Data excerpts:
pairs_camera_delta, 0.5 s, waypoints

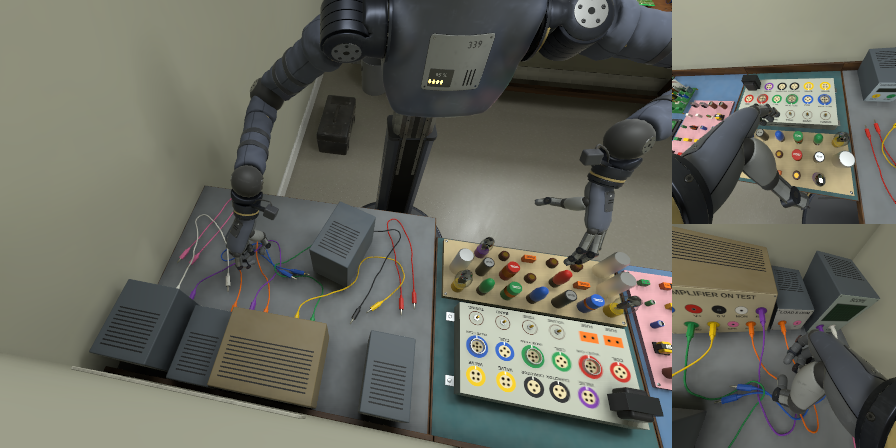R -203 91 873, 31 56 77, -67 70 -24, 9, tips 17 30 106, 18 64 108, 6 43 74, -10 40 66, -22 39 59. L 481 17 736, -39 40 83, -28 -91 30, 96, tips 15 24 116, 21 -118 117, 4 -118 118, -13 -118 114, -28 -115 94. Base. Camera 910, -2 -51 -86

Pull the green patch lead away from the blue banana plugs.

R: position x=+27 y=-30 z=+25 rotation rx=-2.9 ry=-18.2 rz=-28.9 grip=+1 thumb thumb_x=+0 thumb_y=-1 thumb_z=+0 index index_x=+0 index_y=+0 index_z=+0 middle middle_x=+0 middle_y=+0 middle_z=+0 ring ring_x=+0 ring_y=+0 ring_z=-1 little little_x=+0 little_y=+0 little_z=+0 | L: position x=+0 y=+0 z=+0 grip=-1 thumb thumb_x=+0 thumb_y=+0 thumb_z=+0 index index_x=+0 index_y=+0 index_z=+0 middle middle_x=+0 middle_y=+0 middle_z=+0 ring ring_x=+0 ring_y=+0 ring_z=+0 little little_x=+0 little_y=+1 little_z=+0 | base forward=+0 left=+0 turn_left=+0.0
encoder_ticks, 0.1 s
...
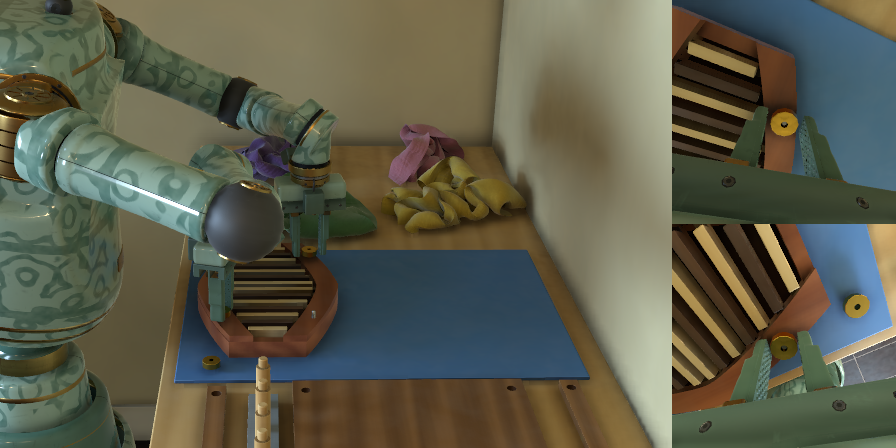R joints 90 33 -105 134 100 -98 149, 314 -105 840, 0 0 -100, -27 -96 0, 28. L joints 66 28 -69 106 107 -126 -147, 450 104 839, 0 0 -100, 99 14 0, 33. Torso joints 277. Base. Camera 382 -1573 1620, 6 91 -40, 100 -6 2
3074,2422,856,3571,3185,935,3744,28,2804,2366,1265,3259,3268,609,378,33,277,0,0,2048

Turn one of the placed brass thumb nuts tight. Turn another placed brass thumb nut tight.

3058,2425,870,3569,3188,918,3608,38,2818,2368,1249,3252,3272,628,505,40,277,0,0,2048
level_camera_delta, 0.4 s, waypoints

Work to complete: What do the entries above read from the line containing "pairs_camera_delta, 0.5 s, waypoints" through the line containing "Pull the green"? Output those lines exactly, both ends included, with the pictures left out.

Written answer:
pairs_camera_delta, 0.5 s, waypoints

R -203 91 873, 31 56 77, -67 70 -24, 9, tips 17 30 106, 18 64 108, 6 43 74, -10 40 66, -22 39 59. L 481 17 736, -39 40 83, -28 -91 30, 96, tips 15 24 116, 21 -118 117, 4 -118 118, -13 -118 114, -28 -115 94. Base. Camera 910, -2 -51 -86

Pull the green patch lead away from the blue banana plugs.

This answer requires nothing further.